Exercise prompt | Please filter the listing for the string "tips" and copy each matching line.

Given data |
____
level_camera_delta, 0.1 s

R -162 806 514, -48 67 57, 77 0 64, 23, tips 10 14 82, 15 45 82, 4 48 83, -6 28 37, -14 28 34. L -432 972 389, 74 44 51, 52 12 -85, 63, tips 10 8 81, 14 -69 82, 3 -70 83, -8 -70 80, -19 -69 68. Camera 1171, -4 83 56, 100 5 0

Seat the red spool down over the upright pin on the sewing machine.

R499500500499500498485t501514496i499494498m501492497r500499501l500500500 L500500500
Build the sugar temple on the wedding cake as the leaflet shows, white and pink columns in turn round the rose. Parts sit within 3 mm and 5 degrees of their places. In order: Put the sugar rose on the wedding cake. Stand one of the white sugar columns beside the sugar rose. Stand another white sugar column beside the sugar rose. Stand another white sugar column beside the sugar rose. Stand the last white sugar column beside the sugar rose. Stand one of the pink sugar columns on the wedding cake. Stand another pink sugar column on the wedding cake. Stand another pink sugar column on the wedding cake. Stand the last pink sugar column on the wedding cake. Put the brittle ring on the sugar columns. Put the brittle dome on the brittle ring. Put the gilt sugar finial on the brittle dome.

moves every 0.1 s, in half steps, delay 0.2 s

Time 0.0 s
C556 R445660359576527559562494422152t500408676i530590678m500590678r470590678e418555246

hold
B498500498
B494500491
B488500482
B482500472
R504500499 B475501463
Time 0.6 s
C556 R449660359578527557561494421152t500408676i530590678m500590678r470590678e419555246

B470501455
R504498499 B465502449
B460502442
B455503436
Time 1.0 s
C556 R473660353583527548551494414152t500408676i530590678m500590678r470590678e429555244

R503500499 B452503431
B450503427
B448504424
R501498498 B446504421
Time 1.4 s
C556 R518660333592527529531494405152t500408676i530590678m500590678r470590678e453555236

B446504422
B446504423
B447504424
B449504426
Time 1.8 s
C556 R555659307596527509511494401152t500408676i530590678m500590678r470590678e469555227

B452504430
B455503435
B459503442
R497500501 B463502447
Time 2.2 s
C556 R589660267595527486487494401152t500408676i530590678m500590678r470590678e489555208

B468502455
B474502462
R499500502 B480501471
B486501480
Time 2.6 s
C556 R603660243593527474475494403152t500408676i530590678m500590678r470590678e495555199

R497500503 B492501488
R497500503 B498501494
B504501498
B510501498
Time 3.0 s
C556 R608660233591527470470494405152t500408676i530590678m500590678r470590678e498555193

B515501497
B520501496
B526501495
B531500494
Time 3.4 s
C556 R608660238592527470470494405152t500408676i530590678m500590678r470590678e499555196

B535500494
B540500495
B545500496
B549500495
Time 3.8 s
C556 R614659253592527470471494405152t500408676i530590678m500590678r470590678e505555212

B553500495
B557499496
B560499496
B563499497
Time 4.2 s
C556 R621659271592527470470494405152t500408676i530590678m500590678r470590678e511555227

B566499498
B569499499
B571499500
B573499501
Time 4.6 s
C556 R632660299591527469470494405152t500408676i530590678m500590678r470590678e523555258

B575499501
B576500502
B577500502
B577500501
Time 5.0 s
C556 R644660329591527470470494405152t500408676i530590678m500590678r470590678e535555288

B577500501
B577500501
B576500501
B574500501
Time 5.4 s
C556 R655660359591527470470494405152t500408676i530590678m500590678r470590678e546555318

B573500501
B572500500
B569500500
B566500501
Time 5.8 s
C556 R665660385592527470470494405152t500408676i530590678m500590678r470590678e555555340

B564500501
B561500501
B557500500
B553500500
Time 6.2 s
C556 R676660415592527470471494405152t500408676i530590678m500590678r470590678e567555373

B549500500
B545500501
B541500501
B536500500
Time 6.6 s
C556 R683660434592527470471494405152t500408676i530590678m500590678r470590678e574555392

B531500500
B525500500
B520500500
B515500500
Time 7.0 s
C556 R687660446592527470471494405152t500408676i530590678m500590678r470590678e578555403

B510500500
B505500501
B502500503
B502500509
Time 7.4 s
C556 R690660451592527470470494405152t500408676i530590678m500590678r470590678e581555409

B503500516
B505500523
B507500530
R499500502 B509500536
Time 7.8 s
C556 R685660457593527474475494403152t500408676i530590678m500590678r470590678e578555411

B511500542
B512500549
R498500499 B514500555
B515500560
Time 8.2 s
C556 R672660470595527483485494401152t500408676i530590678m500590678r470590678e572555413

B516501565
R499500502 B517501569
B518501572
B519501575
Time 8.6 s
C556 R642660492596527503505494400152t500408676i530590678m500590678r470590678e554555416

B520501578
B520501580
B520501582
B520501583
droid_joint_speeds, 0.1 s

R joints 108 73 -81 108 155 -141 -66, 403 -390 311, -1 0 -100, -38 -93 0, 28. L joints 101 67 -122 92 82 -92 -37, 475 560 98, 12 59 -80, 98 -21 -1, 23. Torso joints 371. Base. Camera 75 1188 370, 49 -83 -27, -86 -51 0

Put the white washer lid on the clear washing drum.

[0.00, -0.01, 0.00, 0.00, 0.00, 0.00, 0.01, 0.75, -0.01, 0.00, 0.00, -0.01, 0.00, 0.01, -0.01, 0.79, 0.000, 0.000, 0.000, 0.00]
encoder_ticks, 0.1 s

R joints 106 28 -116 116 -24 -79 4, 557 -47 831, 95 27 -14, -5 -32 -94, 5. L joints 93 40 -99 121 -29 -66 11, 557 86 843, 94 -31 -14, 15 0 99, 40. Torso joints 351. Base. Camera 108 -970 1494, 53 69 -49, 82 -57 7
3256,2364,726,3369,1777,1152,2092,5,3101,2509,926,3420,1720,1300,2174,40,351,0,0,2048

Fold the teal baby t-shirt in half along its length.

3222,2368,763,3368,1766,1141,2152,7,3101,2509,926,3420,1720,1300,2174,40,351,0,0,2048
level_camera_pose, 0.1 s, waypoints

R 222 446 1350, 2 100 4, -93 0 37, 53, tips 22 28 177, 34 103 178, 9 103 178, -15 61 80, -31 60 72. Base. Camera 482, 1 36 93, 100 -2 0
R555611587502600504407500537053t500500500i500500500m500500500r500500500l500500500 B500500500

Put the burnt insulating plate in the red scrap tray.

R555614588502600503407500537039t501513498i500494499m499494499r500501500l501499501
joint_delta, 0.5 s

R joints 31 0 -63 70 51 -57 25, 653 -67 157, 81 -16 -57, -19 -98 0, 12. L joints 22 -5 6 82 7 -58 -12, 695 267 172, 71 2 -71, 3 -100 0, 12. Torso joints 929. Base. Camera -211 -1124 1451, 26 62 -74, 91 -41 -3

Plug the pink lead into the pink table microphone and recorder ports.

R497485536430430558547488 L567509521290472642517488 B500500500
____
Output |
R -162 806 514, -48 67 57, 77 0 64, 23, tips 10 14 82, 15 45 82, 4 48 83, -6 28 37, -14 28 34. L -432 972 389, 74 44 51, 52 12 -85, 63, tips 10 8 81, 14 -69 82, 3 -70 83, -8 -70 80, -19 -69 68. Camera 1171, -4 83 56, 100 5 0
R 222 446 1350, 2 100 4, -93 0 37, 53, tips 22 28 177, 34 103 178, 9 103 178, -15 61 80, -31 60 72. Base. Camera 482, 1 36 93, 100 -2 0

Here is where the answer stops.